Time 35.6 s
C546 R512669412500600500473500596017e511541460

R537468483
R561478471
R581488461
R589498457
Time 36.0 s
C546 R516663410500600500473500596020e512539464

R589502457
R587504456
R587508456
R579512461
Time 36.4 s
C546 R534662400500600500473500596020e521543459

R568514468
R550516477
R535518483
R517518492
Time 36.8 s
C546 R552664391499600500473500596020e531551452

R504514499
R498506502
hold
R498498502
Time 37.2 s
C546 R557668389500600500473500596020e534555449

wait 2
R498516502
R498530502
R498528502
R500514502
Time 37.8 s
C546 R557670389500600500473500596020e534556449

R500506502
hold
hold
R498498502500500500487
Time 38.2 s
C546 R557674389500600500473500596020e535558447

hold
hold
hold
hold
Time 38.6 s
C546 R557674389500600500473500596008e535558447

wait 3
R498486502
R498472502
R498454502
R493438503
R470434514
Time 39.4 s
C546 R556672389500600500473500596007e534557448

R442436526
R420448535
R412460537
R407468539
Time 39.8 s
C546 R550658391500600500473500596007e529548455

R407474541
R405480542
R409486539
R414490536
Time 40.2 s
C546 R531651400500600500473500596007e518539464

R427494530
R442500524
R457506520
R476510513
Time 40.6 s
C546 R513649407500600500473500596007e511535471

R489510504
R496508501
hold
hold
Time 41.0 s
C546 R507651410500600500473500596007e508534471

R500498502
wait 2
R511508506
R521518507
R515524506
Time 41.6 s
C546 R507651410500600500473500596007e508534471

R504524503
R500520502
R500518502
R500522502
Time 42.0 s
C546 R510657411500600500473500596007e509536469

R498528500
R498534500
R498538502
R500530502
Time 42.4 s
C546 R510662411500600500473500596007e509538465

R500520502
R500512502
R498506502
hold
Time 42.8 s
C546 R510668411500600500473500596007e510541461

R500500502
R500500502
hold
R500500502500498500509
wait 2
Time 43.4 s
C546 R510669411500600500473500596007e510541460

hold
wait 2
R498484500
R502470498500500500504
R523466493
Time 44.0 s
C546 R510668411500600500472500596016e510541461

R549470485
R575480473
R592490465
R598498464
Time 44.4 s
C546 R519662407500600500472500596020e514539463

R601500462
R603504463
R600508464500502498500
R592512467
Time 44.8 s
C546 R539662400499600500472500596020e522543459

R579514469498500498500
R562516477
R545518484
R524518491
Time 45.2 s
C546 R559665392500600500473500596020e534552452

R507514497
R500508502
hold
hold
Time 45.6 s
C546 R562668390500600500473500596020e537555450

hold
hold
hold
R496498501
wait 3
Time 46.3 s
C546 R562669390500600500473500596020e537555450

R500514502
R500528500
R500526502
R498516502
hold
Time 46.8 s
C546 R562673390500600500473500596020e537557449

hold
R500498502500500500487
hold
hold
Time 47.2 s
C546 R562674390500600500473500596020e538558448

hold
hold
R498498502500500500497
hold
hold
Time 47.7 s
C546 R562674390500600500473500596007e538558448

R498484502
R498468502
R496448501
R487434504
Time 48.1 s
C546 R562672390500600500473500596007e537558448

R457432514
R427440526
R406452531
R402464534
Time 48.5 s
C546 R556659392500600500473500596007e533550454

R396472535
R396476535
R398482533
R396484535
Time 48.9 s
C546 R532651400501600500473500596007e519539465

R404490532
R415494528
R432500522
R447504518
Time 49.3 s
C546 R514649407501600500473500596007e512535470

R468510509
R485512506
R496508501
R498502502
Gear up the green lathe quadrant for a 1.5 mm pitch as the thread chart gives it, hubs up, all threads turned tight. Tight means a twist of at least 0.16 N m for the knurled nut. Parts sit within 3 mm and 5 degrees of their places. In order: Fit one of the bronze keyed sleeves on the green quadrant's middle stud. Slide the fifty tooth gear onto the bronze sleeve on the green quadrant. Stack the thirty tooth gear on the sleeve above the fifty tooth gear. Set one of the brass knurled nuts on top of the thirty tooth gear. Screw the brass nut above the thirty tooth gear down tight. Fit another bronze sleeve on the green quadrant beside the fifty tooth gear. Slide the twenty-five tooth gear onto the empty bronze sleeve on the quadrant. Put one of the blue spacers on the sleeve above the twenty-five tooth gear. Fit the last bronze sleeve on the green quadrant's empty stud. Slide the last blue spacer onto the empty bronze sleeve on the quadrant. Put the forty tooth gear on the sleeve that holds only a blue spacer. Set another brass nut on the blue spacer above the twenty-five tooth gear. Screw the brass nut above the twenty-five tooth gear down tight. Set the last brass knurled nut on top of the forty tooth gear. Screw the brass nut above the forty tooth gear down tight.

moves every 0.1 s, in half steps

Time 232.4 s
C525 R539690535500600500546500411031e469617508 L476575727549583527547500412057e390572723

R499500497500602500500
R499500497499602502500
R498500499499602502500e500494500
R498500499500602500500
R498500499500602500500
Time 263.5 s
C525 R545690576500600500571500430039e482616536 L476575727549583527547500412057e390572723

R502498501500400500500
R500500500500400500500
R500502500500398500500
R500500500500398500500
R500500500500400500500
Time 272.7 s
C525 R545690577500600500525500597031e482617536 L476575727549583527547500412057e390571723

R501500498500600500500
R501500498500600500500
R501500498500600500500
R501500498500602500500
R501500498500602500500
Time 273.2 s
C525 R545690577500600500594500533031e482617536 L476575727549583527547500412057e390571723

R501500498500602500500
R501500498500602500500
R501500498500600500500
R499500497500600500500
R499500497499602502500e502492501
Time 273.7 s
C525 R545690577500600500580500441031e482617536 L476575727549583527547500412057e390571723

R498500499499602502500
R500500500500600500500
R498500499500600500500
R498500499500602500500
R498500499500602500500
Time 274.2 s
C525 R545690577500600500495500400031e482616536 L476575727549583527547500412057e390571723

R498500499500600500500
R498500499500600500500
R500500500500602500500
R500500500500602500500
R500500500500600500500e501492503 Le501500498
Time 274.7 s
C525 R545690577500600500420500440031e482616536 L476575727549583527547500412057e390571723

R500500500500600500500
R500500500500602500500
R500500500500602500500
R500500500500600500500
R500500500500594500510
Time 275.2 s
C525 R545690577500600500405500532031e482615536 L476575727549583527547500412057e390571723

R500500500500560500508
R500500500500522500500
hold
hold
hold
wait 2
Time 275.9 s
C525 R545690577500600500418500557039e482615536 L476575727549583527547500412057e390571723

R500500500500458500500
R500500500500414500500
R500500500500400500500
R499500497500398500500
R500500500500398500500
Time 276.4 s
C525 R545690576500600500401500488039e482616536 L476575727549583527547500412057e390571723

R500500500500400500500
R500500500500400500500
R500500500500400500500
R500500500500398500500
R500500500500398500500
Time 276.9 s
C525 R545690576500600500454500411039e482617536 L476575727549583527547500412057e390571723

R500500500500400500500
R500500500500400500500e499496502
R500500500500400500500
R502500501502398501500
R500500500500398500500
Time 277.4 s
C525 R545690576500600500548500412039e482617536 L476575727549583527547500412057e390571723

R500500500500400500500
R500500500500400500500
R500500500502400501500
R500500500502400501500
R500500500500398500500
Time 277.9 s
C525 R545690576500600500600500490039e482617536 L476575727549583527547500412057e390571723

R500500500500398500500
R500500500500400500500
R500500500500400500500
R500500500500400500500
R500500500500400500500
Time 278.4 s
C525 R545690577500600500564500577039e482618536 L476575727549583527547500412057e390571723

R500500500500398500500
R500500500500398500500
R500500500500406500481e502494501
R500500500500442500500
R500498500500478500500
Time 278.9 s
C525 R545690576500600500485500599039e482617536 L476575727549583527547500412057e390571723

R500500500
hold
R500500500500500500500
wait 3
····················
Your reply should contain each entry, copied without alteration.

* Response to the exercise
Time 35.6 s
C546 R512669412500600500473500596017e511541460

R537468483
R561478471
R581488461
R589498457
Time 36.0 s
C546 R516663410500600500473500596020e512539464

R589502457
R587504456
R587508456
R579512461
Time 36.4 s
C546 R534662400500600500473500596020e521543459

R568514468
R550516477
R535518483
R517518492
Time 36.8 s
C546 R552664391499600500473500596020e531551452

R504514499
R498506502
hold
R498498502
Time 37.2 s
C546 R557668389500600500473500596020e534555449

wait 2
R498516502
R498530502
R498528502
R500514502
Time 37.8 s
C546 R557670389500600500473500596020e534556449

R500506502
hold
hold
R498498502500500500487
Time 38.2 s
C546 R557674389500600500473500596020e535558447

hold
hold
hold
hold
Time 38.6 s
C546 R557674389500600500473500596008e535558447

wait 3
R498486502
R498472502
R498454502
R493438503
R470434514
Time 39.4 s
C546 R556672389500600500473500596007e534557448

R442436526
R420448535
R412460537
R407468539
Time 39.8 s
C546 R550658391500600500473500596007e529548455

R407474541
R405480542
R409486539
R414490536
Time 40.2 s
C546 R531651400500600500473500596007e518539464

R427494530
R442500524
R457506520
R476510513
Time 40.6 s
C546 R513649407500600500473500596007e511535471

R489510504
R496508501
hold
hold
Time 41.0 s
C546 R507651410500600500473500596007e508534471

R500498502
wait 2
R511508506
R521518507
R515524506
Time 41.6 s
C546 R507651410500600500473500596007e508534471

R504524503
R500520502
R500518502
R500522502
Time 42.0 s
C546 R510657411500600500473500596007e509536469

R498528500
R498534500
R498538502
R500530502
Time 42.4 s
C546 R510662411500600500473500596007e509538465

R500520502
R500512502
R498506502
hold
Time 42.8 s
C546 R510668411500600500473500596007e510541461

R500500502
R500500502
hold
R500500502500498500509
wait 2
Time 43.4 s
C546 R510669411500600500473500596007e510541460

hold
wait 2
R498484500
R502470498500500500504
R523466493
Time 44.0 s
C546 R510668411500600500472500596016e510541461

R549470485
R575480473
R592490465
R598498464
Time 44.4 s
C546 R519662407500600500472500596020e514539463

R601500462
R603504463
R600508464500502498500
R592512467
Time 44.8 s
C546 R539662400499600500472500596020e522543459

R579514469498500498500
R562516477
R545518484
R524518491
Time 45.2 s
C546 R559665392500600500473500596020e534552452

R507514497
R500508502
hold
hold
Time 45.6 s
C546 R562668390500600500473500596020e537555450

hold
hold
hold
R496498501
wait 3
Time 46.3 s
C546 R562669390500600500473500596020e537555450

R500514502
R500528500
R500526502
R498516502
hold
Time 46.8 s
C546 R562673390500600500473500596020e537557449

hold
R500498502500500500487
hold
hold
Time 47.2 s
C546 R562674390500600500473500596020e538558448

hold
hold
R498498502500500500497
hold
hold
Time 47.7 s
C546 R562674390500600500473500596007e538558448

R498484502
R498468502
R496448501
R487434504
Time 48.1 s
C546 R562672390500600500473500596007e537558448

R457432514
R427440526
R406452531
R402464534
Time 48.5 s
C546 R556659392500600500473500596007e533550454

R396472535
R396476535
R398482533
R396484535
Time 48.9 s
C546 R532651400501600500473500596007e519539465

R404490532
R415494528
R432500522
R447504518
Time 49.3 s
C546 R514649407501600500473500596007e512535470

R468510509
R485512506
R496508501
R498502502
Gear up the green lathe quadrant for a 1.5 mm pitch as the thread chart gives it, hubs up, all threads turned tight. Tight means a twist of at least 0.16 N m for the knurled nut. Parts sit within 3 mm and 5 degrees of their places. In order: Fit one of the bronze keyed sleeves on the green quadrant's middle stud. Slide the fifty tooth gear onto the bronze sleeve on the green quadrant. Stack the thirty tooth gear on the sleeve above the fifty tooth gear. Set one of the brass knurled nuts on top of the thirty tooth gear. Screw the brass nut above the thirty tooth gear down tight. Fit another bronze sleeve on the green quadrant beside the fifty tooth gear. Slide the twenty-five tooth gear onto the empty bronze sleeve on the quadrant. Put one of the blue spacers on the sleeve above the twenty-five tooth gear. Fit the last bronze sleeve on the green quadrant's empty stud. Slide the last blue spacer onto the empty bronze sleeve on the quadrant. Put the forty tooth gear on the sleeve that holds only a blue spacer. Set another brass nut on the blue spacer above the twenty-five tooth gear. Screw the brass nut above the twenty-five tooth gear down tight. Set the last brass knurled nut on top of the forty tooth gear. Screw the brass nut above the forty tooth gear down tight.

moves every 0.1 s, in half steps

Time 232.4 s
C525 R539690535500600500546500411031e469617508 L476575727549583527547500412057e390572723

R499500497500602500500
R499500497499602502500
R498500499499602502500e500494500
R498500499500602500500
R498500499500602500500
Time 263.5 s
C525 R545690576500600500571500430039e482616536 L476575727549583527547500412057e390572723

R502498501500400500500
R500500500500400500500
R500502500500398500500
R500500500500398500500
R500500500500400500500
Time 272.7 s
C525 R545690577500600500525500597031e482617536 L476575727549583527547500412057e390571723

R501500498500600500500
R501500498500600500500
R501500498500600500500
R501500498500602500500
R501500498500602500500
Time 273.2 s
C525 R545690577500600500594500533031e482617536 L476575727549583527547500412057e390571723

R501500498500602500500
R501500498500602500500
R501500498500600500500
R499500497500600500500
R499500497499602502500e502492501
Time 273.7 s
C525 R545690577500600500580500441031e482617536 L476575727549583527547500412057e390571723

R498500499499602502500
R500500500500600500500
R498500499500600500500
R498500499500602500500
R498500499500602500500
Time 274.2 s
C525 R545690577500600500495500400031e482616536 L476575727549583527547500412057e390571723

R498500499500600500500
R498500499500600500500
R500500500500602500500
R500500500500602500500
R500500500500600500500e501492503 Le501500498
Time 274.7 s
C525 R545690577500600500420500440031e482616536 L476575727549583527547500412057e390571723

R500500500500600500500
R500500500500602500500
R500500500500602500500
R500500500500600500500
R500500500500594500510
Time 275.2 s
C525 R545690577500600500405500532031e482615536 L476575727549583527547500412057e390571723

R500500500500560500508
R500500500500522500500
hold
hold
hold
wait 2
Time 275.9 s
C525 R545690577500600500418500557039e482615536 L476575727549583527547500412057e390571723

R500500500500458500500
R500500500500414500500
R500500500500400500500
R499500497500398500500
R500500500500398500500
Time 276.4 s
C525 R545690576500600500401500488039e482616536 L476575727549583527547500412057e390571723

R500500500500400500500
R500500500500400500500
R500500500500400500500
R500500500500398500500
R500500500500398500500
Time 276.9 s
C525 R545690576500600500454500411039e482617536 L476575727549583527547500412057e390571723

R500500500500400500500
R500500500500400500500e499496502
R500500500500400500500
R502500501502398501500
R500500500500398500500
Time 277.4 s
C525 R545690576500600500548500412039e482617536 L476575727549583527547500412057e390571723

R500500500500400500500
R500500500500400500500
R500500500502400501500
R500500500502400501500
R500500500500398500500
Time 277.9 s
C525 R545690576500600500600500490039e482617536 L476575727549583527547500412057e390571723

R500500500500398500500
R500500500500400500500
R500500500500400500500
R500500500500400500500
R500500500500400500500
Time 278.4 s
C525 R545690577500600500564500577039e482618536 L476575727549583527547500412057e390571723

R500500500500398500500
R500500500500398500500
R500500500500406500481e502494501
R500500500500442500500
R500498500500478500500
Time 278.9 s
C525 R545690576500600500485500599039e482617536 L476575727549583527547500412057e390571723

R500500500
hold
R500500500500500500500
wait 3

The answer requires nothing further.